With the addition of the flexible tail, the robot climbed down 30 out of a possible 30 steps with 0.71 ± 0.04 stairs/cycle and 1.3 ± 0.7 rotation/cycle. Different from the upward climbing, where the tail was periodically stiffened and relaxed, in these experiments, the tail was configured so that it was fully flexible, i.e., there was no tension in the cables and no periodic motion of the reel. This configuration of the tail made the robot more adaptable to its terrain. When stepping off each step, the tail extends to the point where it is almost entirely vertical. At this instant, the bottom of the tail is in direct contact with the ground (the narrow end piece of the tail). Simultaneously, the front leg springs bend, and the front of the robot makes contact with the ground. However, as the tail still supports the robot, there is little impact felt by it, and there are no deviations from the path. At all other stages, the tail is flexed away from the robot’s body. This allows the tail to continue to offer support when the legs of the robot have moved to a lower step.

Without a tail, the robot could traverse on mulch without being significantly affected by the softness of the surface (Figure 10A) compared to its locomotion on a smooth flat surface. However, when the robot encountered organic debris like leaves and fallen twigs, the legs of the robot would drag the debris along, reducing the robot’s velocity (Supplementary Video/5:23-5:34 s). When a flexible tail was added, which exhibited periodic stiffening and relaxation, the robot was more resilient to these obstacles and locomoted at 4.03 ± 0.15 cm/s (Supplementary Video/4:54-5:06 s). The tail’s flexibility allowed it to absorb the impacts of the obstacles and facilitate the robot’s smooth movement.

With no tail, the robot traveled extremely slowly (∼ zero speed) over pebbled surfaces. The robot’s legs repeatedly got stuck in gaps between stones due to the legs’ low ground clearance and the body’s pitching. This was compounded by the robot’s eventual entrapment, which resulted from one of its legs becoming firmly lodged between stones, rendering it immobile.

When the robot was tested with a flexible tail that exhibited periodic stiffening and relaxation, the locomotion velocity was increased to 2.04 ± 0.6 cm/s (Supplementary Video/5:07-5:21 s). The legs no longer got stuck due to the movement of the tail and the support it provided. Although the tail occasionally became stuck, the periodic relaxation of the tail allowed it to become dislodged quickly without impeding the robot’s overall performance (Figure 10B).
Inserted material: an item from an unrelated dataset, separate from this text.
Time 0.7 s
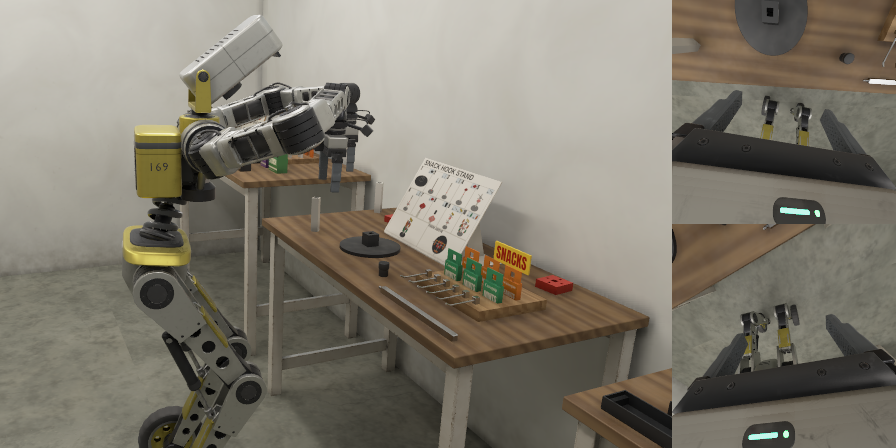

When traveling on sand, the robot’s rear legs did not lift off the surface as expected but instead were dragged along through the sand. This unexpected movement of the robot’s legs disrupted the gait cycle and subjected the rear legs to increased force and twisting, which the robot was not designed to handle (Supplementary Video/5:37-6:10 s). Continued use of the robot on sand would likely lead to fracturing of the legs or body, as well as damage to the rear motor due to the excessive forces being exerted.

In contrast to the issues encountered when the robot traversed a sandy terrain without a tail, adding a flexible tail proved to be an effective solution (Figure 10C). The tail’s ability to provide constant support and its side-to-side passive undulation was clearly visible in the tracks left by the robot (Figures 10C, D). Specifically, the tail enabled the robot to traverse small divots and uneven surfaces with a velocity of 3.45 ± 0.24 cm/s, which it previously could not navigate effectively (Supplementary Video/5:37-6:10 s).